One of my Grands began Kindergarten this morning. His mom and dad shared photos showing his huge smile and his eyes full of excitement. He’s been going to preschool and pre-k so he’s used to the routine, but this is a different journey. This is real school at a new school, with new classmates. For weeks he’s been asking about making new friends, anticipating all the ‘really cool’ things he’s going to do, especially science experiments.

The day of course brought to mind my first step on this road. I remember the first day, but I don’t think I was quite as excited as my Grand. I was more cautiously curious. Back then, neighborhood schools were the standard so everyone lived within a few blocks of their school. Most of us walked each day – yes, rain or snow. I lived two blocks from the red brick building, my cousins lived across the street from it, so I was familiar with my school – from the outside. A week before classes, Mom and I walked the sidewalk route I was supposed to take, she showed me which door to enter, took me to the classroom (last door on the right as you came in the front door), and introduced me to Mrs. Barrick.

And so it began.

Yet I honestly don’t remember much about that first year. It was only half day – maybe 8:30 – 11:00? – and in those two and a half hours we also had a nap, or at least a 15 minute rest period when we pulled out our red and blue mats and were supposed to settle down. I’m sure this was as much to give Mrs. Barrick a moment of peace and quiet as it was to quiet our young minds and little bodies. We also had our snack time with milk and graham crackers. And no doubt we spent a few minutes on the playground for recess. So out of that half day I’m not sure how much time was spent ‘on task’, as simple but important as our tasks were.

 Most of us probably never attended day care or preschool, so learning to socialize with others our own age was a biggie. Learning to follow directions from someone other than our parents was another. I do remember the child-sized playhouse with dishes and play food, doctor kits with plastic stethoscope sure we were hearing our heartbeats, rhythm instruments that probably contributed to the need for that period of quiet, and balls, stuffed animals, and puppets.
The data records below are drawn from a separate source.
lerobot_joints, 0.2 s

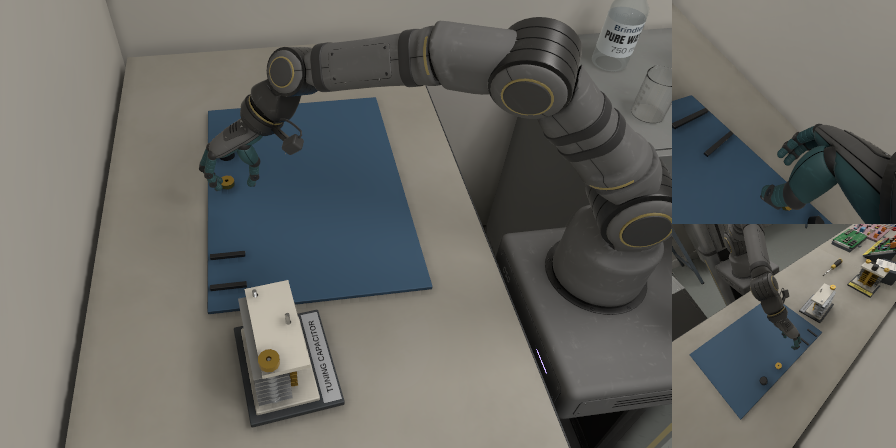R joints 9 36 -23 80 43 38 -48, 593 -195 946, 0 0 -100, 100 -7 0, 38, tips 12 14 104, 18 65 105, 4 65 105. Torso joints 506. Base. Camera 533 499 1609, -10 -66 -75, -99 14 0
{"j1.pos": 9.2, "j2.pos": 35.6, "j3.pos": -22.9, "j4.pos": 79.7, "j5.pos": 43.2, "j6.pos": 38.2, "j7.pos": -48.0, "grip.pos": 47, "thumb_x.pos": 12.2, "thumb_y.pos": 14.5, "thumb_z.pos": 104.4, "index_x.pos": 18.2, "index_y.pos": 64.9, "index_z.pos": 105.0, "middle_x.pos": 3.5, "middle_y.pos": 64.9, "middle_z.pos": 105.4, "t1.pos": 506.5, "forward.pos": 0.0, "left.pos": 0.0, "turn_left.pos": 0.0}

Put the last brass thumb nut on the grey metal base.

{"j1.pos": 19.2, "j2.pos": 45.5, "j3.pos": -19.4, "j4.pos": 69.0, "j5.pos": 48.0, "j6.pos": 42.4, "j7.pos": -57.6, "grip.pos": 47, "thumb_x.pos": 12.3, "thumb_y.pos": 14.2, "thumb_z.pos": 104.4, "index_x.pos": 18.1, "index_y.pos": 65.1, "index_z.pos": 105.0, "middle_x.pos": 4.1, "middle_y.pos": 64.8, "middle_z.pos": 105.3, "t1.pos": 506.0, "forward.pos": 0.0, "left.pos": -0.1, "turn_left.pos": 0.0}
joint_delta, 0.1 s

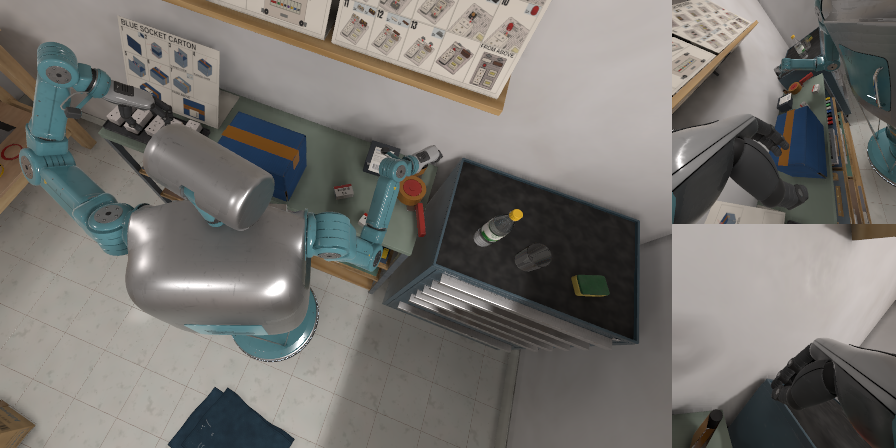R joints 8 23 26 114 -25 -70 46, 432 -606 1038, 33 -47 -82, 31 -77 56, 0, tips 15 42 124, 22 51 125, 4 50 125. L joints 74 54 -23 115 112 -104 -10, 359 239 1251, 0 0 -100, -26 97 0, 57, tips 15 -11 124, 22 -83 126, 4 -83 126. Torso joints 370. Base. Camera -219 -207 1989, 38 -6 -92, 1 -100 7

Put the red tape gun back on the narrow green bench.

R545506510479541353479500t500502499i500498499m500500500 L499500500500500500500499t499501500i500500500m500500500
I remember musical chairs, drawing pictures, and coloring. Mrs. Barrick asking each of us how far we could count, asking how much we knew of the alphabet, and I think there were those large flip charts on metal stands with pictures and sight words – the, up, in, a, an

We learned or reinforced (because we’d already learned them at home) the basics Robert Fulghum wrote about in his essay, All I Really Need to Know I Learned in Kindergarten: Share everything. Play fair. Don’t hit people. Put things back where you found them. Clean up your own mess. Don’t take things that aren’t yours. Say you’re sorry when you hurt somebody. Wash your hands before you eat.

My Grand’s experience has been and will be so much different. His day will begin around 7:30 and end at 2:00 or 2:30. A part of me thinks that’s a long day for a little body, especially since naps were eliminated in preschool. While he and his classmates continue to work on Fulghum’s basics, his interests go far beyond learning his numbers and the alphabet. He’s told me about tsunamis, endangered species, and why it’s important to eat the right foods. Part of entering kindergarten was being assigned his own tablet-the computer kind, not the paper kind. Last summer we had a discussion on punctuation. He thought it was funny I was 5 years-old before I knew what a question mark was and he knew that at 4. This summer, while learning how to play Uno, he wanted to use the cards to do ‘take aways and adding tos’.

Another of Fulghum’s basics is–When you go out into the world, watch out for traffic, hold hands, and stick together. I look at my kindergarten picture and see the baby faces of classmates that I’m still good friends with – baby faces long ago softened into gray hair (or no hair) and smile lines. Many of us passed through all 12 years of school together, and despite moving away from our hometown, we remain close.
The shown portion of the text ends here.